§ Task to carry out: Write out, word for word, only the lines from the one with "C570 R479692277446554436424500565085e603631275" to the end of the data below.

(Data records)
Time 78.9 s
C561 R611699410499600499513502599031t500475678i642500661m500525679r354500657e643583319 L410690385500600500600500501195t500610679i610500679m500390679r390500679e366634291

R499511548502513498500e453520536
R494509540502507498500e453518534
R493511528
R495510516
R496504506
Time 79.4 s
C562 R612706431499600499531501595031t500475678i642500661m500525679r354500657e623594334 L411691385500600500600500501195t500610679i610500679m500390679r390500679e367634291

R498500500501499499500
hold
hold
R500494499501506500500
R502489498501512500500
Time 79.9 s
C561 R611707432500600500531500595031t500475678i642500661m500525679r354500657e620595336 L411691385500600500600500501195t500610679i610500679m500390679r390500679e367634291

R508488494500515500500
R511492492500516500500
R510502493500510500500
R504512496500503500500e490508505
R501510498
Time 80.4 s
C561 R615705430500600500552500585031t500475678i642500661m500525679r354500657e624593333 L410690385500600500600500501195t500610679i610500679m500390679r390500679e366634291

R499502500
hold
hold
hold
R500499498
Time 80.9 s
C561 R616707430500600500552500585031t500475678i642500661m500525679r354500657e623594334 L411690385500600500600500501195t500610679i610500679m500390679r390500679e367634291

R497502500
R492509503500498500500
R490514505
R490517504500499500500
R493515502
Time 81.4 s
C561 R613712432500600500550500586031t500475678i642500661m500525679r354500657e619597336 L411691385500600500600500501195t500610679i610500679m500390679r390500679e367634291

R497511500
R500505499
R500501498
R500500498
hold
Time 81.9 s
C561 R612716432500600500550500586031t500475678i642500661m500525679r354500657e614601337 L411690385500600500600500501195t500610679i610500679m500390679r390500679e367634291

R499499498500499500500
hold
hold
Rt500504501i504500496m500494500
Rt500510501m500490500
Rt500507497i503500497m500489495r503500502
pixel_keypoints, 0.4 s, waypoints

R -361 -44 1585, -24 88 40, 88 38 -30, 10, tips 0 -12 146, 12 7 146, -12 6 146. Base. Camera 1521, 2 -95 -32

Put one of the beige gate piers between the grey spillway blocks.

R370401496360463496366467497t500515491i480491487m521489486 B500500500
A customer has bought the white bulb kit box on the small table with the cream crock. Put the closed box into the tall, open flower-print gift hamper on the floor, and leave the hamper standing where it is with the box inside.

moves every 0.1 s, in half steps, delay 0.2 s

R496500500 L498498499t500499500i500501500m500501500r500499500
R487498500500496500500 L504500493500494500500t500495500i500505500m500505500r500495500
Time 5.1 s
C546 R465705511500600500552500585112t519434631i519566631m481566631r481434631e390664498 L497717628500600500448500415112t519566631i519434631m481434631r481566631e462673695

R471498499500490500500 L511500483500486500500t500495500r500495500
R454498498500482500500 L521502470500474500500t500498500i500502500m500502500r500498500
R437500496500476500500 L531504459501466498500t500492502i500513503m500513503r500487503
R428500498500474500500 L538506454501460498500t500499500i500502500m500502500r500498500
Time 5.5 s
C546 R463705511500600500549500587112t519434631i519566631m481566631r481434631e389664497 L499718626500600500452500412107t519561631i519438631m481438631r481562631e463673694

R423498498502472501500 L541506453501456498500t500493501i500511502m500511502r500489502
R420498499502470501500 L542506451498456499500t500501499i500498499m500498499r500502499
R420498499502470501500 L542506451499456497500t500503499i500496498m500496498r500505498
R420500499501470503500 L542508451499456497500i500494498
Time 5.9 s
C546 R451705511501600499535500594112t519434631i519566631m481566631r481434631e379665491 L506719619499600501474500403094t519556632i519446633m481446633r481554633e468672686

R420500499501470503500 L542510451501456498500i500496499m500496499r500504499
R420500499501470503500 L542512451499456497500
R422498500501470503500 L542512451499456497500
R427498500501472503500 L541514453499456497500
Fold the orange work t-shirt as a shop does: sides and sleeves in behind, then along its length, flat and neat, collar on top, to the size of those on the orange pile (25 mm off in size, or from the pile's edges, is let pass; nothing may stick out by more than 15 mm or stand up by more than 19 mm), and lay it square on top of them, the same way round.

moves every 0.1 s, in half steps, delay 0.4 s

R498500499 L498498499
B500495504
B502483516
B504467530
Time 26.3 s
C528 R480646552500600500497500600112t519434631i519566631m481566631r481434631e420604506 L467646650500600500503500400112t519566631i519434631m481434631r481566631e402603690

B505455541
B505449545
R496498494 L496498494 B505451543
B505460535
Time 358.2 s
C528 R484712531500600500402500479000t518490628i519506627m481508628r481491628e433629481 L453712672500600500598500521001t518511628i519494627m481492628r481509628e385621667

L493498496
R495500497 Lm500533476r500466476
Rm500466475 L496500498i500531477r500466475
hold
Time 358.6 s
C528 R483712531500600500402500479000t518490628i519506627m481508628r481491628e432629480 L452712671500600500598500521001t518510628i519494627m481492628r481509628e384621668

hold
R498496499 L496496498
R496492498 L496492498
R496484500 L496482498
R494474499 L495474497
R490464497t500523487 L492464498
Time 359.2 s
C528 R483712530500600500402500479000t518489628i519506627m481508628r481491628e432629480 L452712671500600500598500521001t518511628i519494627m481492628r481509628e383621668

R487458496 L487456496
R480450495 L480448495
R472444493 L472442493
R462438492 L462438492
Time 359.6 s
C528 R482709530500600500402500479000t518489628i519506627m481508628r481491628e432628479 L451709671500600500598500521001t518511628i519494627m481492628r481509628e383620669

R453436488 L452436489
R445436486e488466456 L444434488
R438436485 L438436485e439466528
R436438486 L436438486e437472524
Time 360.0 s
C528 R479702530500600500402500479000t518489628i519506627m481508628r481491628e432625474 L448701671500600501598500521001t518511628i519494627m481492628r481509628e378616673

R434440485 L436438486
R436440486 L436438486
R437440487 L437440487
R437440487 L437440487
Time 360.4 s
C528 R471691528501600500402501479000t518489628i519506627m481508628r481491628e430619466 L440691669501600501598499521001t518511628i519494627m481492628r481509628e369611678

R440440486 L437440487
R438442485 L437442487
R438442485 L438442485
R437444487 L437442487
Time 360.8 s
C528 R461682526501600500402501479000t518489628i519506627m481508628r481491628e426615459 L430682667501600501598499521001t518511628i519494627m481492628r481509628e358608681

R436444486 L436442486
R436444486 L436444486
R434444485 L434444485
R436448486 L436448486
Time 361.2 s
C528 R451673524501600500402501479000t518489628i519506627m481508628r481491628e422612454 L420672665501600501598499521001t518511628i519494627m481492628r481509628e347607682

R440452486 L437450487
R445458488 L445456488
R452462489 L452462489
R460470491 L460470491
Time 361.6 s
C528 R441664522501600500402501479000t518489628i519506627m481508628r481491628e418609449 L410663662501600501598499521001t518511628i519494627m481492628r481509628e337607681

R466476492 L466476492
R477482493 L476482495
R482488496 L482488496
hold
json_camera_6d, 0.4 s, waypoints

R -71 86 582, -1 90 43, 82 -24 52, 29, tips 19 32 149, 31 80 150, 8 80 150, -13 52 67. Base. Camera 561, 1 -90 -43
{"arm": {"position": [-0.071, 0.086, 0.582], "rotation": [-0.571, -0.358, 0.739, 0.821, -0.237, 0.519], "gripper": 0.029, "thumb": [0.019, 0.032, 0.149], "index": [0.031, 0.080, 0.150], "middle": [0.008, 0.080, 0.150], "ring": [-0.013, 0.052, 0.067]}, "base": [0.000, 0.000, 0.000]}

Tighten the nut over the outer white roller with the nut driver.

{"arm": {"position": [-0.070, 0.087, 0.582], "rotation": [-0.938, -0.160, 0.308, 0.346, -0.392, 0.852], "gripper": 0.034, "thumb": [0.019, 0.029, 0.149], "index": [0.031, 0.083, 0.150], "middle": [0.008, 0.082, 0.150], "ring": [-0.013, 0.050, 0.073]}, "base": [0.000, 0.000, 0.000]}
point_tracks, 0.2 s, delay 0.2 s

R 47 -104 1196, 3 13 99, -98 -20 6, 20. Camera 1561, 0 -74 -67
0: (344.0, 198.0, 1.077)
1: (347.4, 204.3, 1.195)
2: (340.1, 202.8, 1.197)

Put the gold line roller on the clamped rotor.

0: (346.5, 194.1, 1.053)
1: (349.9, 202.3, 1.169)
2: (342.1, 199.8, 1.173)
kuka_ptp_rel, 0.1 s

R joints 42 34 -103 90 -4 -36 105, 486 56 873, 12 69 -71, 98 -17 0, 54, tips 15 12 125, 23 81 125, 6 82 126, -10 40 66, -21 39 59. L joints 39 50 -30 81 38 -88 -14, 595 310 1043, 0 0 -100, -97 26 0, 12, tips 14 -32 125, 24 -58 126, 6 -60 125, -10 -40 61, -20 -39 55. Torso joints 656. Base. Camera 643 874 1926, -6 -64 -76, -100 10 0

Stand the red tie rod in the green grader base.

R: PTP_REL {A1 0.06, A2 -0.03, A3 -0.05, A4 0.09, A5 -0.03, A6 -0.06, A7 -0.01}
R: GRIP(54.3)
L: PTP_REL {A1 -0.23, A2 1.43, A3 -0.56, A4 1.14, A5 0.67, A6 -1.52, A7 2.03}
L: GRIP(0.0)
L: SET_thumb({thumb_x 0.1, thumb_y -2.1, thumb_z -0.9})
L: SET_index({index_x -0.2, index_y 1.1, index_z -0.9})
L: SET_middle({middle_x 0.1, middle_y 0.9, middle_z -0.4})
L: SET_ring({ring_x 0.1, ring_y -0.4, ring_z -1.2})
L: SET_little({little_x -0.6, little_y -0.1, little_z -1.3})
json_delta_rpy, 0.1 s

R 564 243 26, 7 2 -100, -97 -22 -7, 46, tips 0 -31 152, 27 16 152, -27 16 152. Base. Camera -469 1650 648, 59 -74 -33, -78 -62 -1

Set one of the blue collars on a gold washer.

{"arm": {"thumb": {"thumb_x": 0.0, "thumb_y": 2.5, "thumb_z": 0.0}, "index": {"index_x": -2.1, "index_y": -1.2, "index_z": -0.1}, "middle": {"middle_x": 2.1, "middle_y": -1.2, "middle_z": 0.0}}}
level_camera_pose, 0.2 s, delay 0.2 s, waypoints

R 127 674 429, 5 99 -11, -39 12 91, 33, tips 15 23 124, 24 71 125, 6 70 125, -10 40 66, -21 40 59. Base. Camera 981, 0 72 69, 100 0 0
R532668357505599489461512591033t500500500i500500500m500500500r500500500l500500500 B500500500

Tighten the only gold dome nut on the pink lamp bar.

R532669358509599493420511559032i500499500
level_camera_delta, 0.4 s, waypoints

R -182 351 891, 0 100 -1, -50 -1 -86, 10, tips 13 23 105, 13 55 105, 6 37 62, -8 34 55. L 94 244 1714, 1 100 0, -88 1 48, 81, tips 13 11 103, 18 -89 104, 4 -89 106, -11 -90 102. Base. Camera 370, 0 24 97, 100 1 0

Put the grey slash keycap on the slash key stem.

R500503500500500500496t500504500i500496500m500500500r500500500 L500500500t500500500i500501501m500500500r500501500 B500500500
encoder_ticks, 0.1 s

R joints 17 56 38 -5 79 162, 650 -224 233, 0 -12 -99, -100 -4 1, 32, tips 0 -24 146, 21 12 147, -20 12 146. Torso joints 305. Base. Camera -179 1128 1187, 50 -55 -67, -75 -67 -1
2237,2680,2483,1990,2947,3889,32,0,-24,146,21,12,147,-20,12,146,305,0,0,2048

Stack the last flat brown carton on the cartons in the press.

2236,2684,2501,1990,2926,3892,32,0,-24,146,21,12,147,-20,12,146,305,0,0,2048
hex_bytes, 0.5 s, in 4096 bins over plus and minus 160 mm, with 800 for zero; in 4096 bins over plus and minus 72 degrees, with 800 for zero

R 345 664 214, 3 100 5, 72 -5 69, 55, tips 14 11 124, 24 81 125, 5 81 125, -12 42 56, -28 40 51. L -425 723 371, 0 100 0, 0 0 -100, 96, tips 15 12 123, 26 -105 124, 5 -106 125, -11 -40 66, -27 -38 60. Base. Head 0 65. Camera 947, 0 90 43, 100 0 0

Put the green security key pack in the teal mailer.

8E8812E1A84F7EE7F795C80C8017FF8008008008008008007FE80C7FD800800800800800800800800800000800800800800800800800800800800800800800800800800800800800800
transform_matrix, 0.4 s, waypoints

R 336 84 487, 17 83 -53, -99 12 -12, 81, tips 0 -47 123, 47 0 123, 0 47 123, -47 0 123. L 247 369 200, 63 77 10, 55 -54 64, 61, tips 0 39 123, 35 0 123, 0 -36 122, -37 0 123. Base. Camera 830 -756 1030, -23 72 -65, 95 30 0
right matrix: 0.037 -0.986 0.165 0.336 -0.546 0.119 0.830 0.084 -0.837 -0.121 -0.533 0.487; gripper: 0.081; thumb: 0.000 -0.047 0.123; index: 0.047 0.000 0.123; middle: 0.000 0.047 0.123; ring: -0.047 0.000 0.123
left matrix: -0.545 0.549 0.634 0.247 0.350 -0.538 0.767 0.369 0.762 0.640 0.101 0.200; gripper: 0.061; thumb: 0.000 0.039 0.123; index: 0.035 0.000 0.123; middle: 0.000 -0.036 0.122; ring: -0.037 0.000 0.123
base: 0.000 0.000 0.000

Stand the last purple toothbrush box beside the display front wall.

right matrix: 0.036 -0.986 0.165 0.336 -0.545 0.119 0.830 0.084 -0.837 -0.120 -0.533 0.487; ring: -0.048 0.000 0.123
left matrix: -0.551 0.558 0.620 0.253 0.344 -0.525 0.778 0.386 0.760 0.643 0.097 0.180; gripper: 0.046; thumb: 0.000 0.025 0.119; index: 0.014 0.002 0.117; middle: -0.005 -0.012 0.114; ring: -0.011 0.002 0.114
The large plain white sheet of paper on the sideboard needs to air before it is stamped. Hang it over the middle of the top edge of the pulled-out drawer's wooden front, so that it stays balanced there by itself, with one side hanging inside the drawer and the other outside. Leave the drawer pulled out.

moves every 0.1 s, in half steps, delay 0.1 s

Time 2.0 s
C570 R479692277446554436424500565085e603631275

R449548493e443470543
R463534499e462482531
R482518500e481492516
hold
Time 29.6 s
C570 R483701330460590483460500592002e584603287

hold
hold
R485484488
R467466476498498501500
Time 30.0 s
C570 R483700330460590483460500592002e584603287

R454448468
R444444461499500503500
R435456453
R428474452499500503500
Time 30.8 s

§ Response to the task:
C570 R479692277446554436424500565085e603631275

R449548493e443470543
R463534499e462482531
R482518500e481492516
hold
Time 29.6 s
C570 R483701330460590483460500592002e584603287

hold
hold
R485484488
R467466476498498501500
Time 30.0 s
C570 R483700330460590483460500592002e584603287

R454448468
R444444461499500503500
R435456453
R428474452499500503500
Time 30.8 s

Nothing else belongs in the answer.